Not sure if you've been following the Python Reloaded thread on edu-sig, but there's some concern for our snake if it doesn't sprout the edit/continue hooks our competitors sport. Of course I've already made mention of Microsoft's Python, relying on community code, but I'm not close to that action. Maybe PyPy is where we need to look.
I've got two in the hole with the Synergetics storyboards,the first focusing on my career as a community activist, with lots of concessions to qyoob-heads. My second is going to bother certain factions, given we're capitalizing on school infrastructure originally built to impress future factory laborers. Not that we don't still have or want factories by the way -- and don't forget about "factory functions", a feature in our Algebra One.

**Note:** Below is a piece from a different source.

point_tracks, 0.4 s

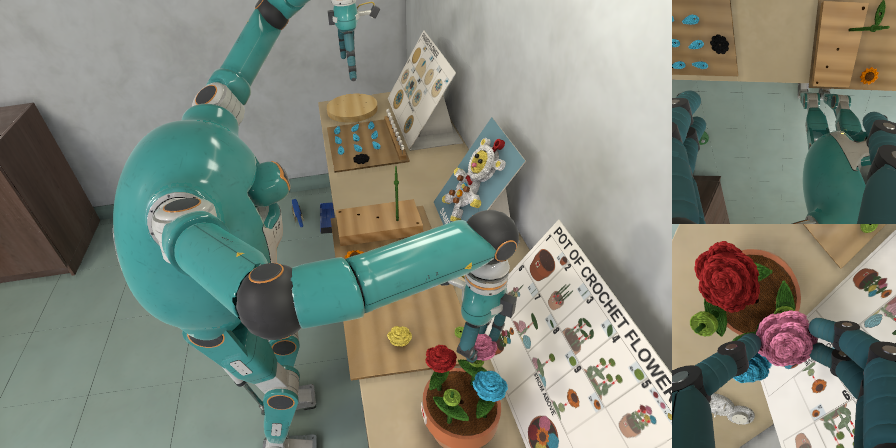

I've gotten a lot of feedback over the Klingon business,and thank the other Conway (Republic of Perl's) for helping to keep that ball rolling, with that detailed lecture on its grammar at OSCON that time, mixed in with everything else under the sun (except some things). The next year it was Lara Croft (geeks love Lara).
By "Klingon business" I mean that it's quasi in Unicode, even if unofficially. As every gnu math teacher knows, we tie the powers-of-two proliferation of addessable cells with ASCII (Latin-1)and then Unicode, as mappings of human glyphs. Invented languages, such as Klingon, or Elven in Tolkien, have ways of piggy-backing on all this infrastructure, a feature meaningful to children's books writers among others.